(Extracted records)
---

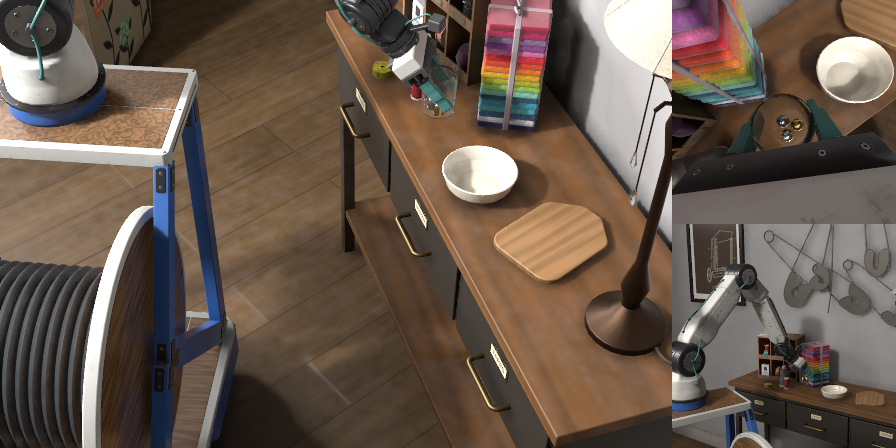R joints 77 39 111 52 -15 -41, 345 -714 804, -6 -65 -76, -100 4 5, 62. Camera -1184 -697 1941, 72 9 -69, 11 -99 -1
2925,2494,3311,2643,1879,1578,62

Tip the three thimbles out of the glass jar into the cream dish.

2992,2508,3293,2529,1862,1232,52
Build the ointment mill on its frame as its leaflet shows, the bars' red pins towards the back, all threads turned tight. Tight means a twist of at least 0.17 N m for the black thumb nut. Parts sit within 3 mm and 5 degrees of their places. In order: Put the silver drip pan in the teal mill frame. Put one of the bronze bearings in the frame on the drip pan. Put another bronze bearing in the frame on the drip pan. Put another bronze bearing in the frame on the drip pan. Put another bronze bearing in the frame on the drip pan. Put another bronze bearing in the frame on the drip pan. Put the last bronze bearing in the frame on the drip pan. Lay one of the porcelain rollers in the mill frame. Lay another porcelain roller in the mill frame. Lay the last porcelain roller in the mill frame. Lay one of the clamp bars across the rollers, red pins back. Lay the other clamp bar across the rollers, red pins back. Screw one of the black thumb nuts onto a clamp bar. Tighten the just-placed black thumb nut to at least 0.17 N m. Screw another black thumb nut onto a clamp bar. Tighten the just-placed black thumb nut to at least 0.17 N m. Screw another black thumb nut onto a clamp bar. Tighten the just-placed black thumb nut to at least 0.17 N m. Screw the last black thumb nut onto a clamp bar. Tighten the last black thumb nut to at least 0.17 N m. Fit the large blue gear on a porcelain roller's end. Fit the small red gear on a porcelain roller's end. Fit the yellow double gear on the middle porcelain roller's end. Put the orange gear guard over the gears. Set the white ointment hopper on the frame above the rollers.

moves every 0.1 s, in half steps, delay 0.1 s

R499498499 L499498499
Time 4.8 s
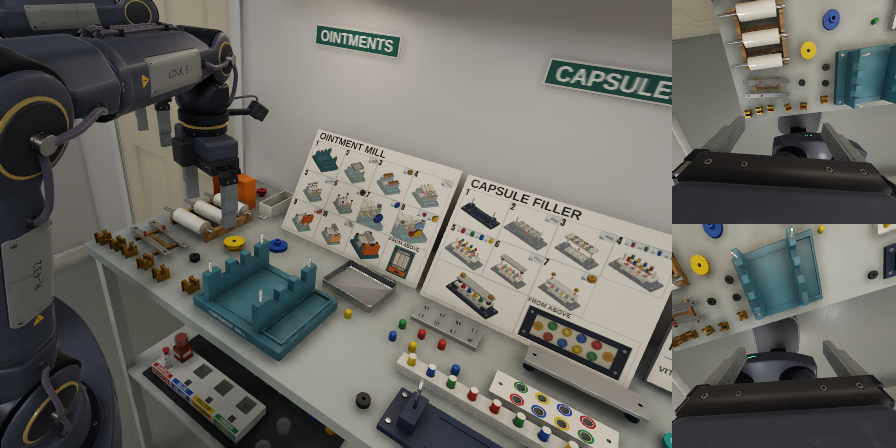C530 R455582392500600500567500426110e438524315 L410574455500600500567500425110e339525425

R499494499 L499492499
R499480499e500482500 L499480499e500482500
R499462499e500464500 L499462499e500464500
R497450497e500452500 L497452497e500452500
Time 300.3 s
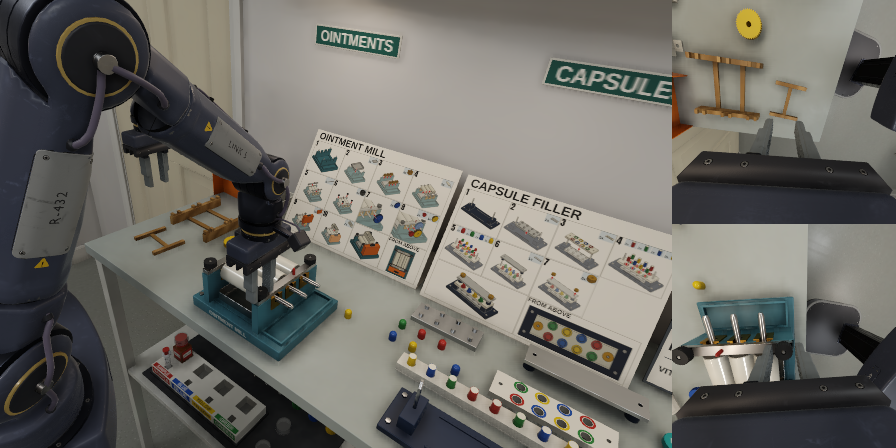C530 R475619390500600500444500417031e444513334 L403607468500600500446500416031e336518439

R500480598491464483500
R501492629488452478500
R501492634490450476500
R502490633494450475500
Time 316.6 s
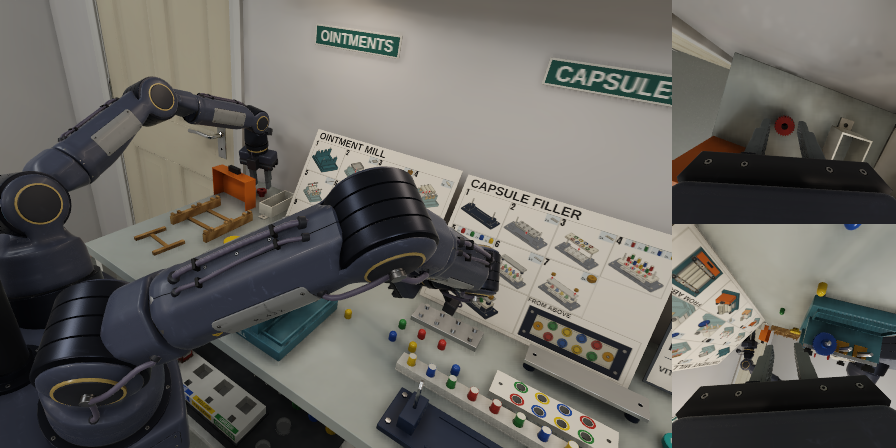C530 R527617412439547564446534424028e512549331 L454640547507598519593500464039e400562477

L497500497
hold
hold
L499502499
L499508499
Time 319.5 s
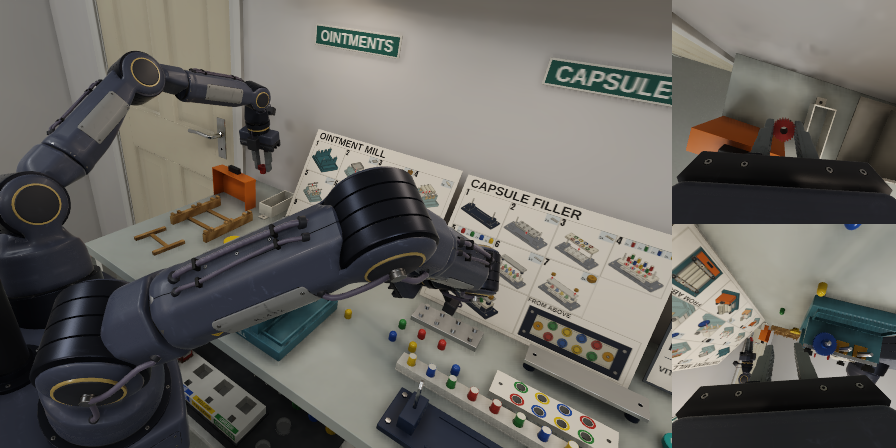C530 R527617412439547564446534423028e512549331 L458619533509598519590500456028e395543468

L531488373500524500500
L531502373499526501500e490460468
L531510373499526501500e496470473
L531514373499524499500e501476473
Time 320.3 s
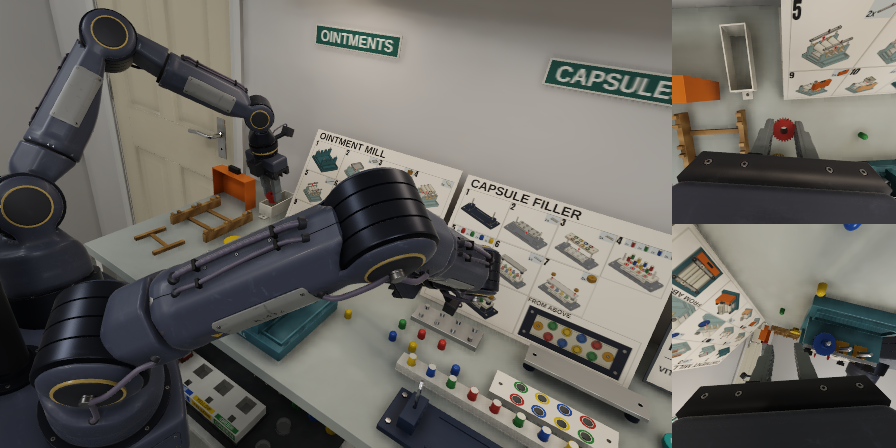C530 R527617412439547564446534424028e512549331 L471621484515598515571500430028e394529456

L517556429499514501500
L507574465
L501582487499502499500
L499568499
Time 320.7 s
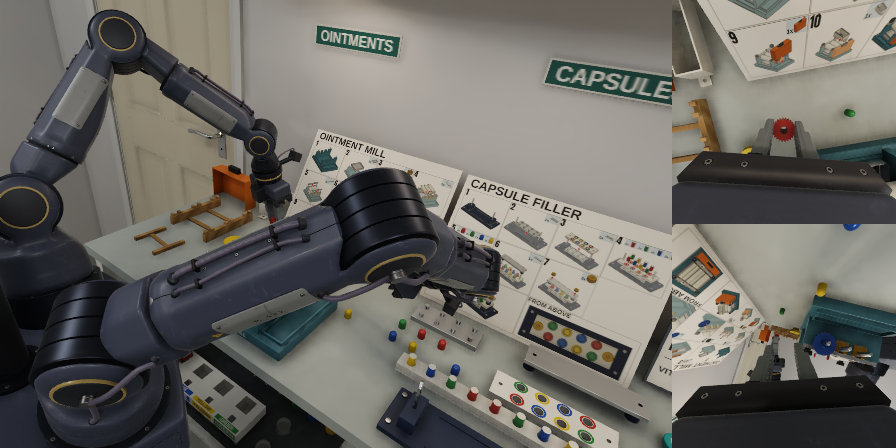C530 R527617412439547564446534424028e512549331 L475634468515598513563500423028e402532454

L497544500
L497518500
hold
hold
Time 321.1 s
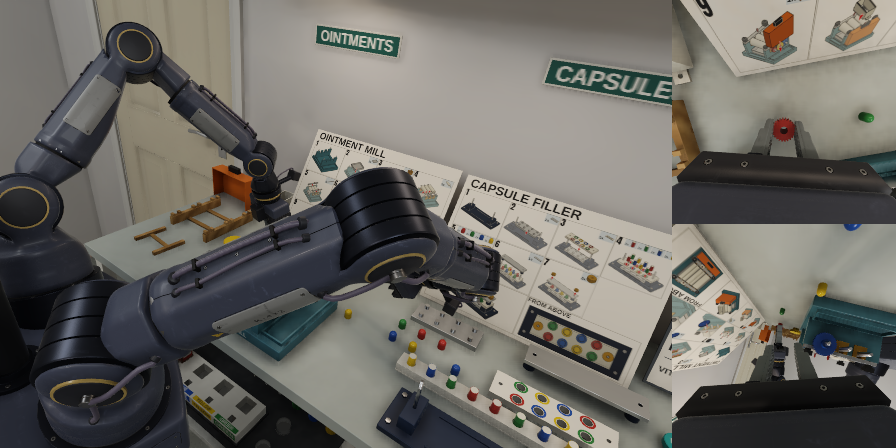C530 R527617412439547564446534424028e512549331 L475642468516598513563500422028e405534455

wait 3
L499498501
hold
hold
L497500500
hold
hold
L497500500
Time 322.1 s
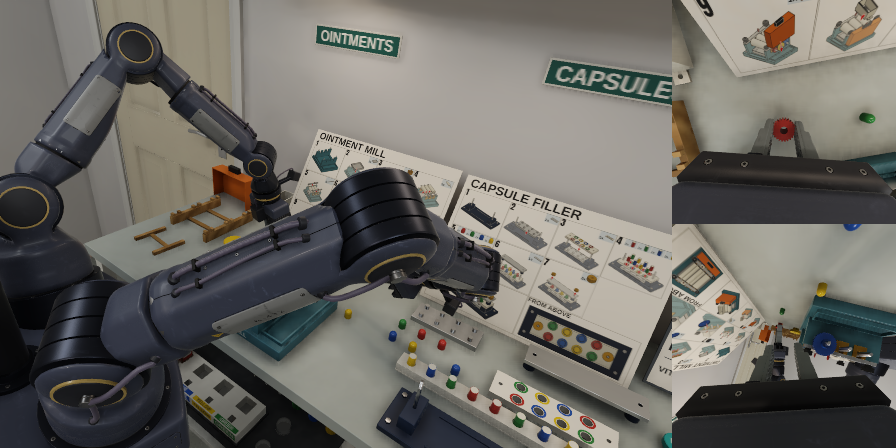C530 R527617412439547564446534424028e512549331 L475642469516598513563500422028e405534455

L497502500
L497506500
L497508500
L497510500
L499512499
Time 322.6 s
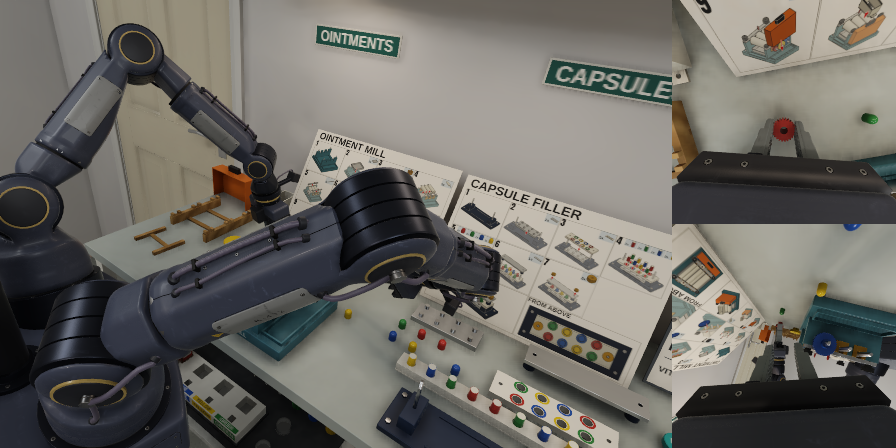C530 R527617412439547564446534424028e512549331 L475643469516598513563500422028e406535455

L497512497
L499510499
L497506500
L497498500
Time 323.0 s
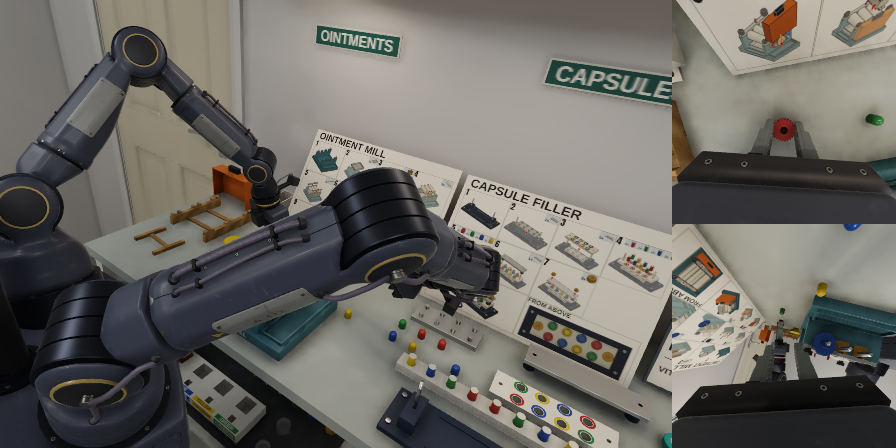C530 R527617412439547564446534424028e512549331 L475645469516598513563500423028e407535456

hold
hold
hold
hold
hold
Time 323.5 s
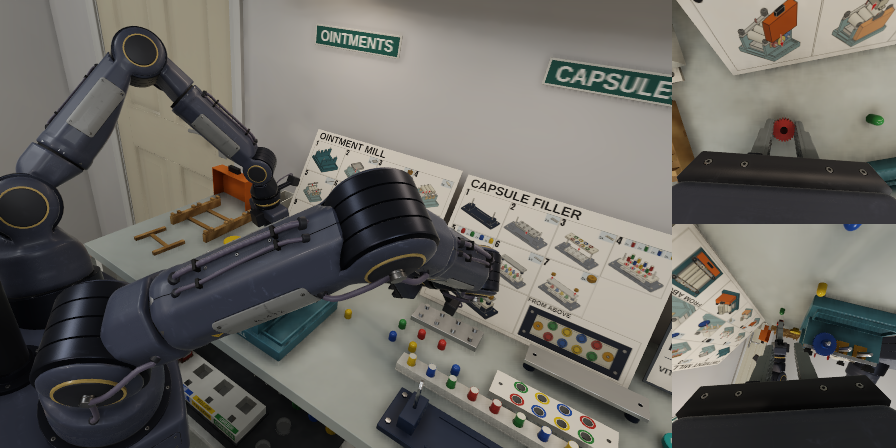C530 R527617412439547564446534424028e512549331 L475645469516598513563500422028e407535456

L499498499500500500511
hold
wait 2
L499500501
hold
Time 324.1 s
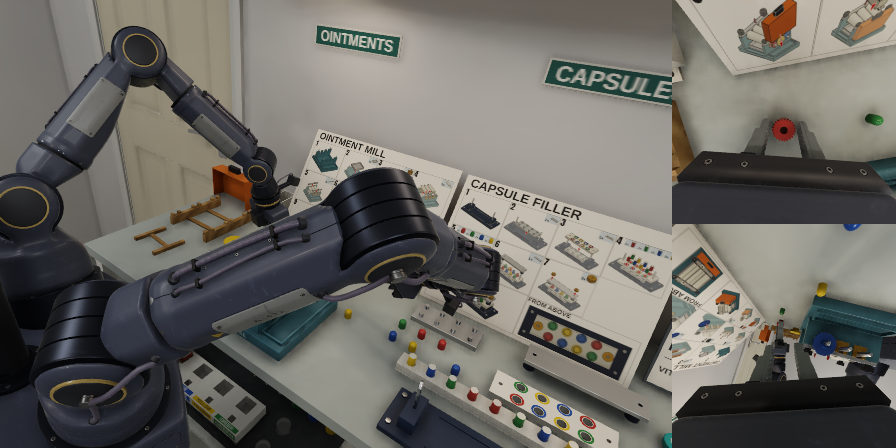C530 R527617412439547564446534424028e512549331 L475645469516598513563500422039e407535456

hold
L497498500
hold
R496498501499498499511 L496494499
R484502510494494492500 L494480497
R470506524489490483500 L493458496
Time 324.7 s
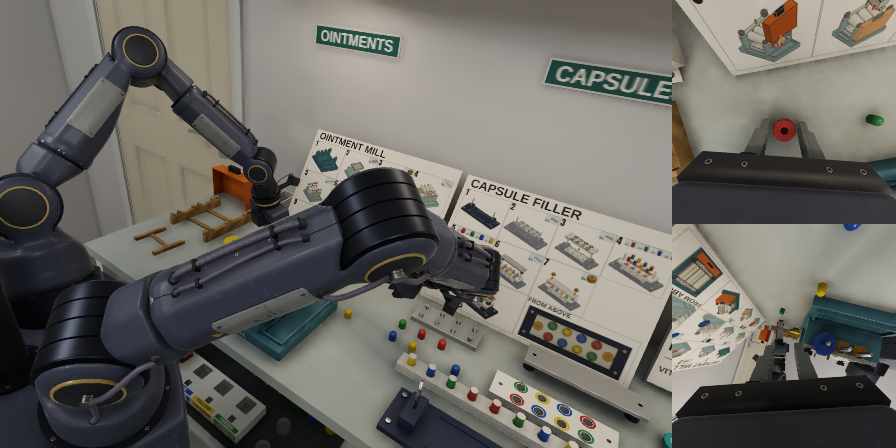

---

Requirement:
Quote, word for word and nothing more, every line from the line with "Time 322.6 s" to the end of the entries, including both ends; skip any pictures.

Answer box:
Time 322.6 s
C530 R527617412439547564446534424028e512549331 L475643469516598513563500422028e406535455

L497512497
L499510499
L497506500
L497498500
Time 323.0 s
C530 R527617412439547564446534424028e512549331 L475645469516598513563500423028e407535456

hold
hold
hold
hold
hold
Time 323.5 s
C530 R527617412439547564446534424028e512549331 L475645469516598513563500422028e407535456

L499498499500500500511
hold
wait 2
L499500501
hold
Time 324.1 s
C530 R527617412439547564446534424028e512549331 L475645469516598513563500422039e407535456

hold
L497498500
hold
R496498501499498499511 L496494499
R484502510494494492500 L494480497
R470506524489490483500 L493458496
Time 324.7 s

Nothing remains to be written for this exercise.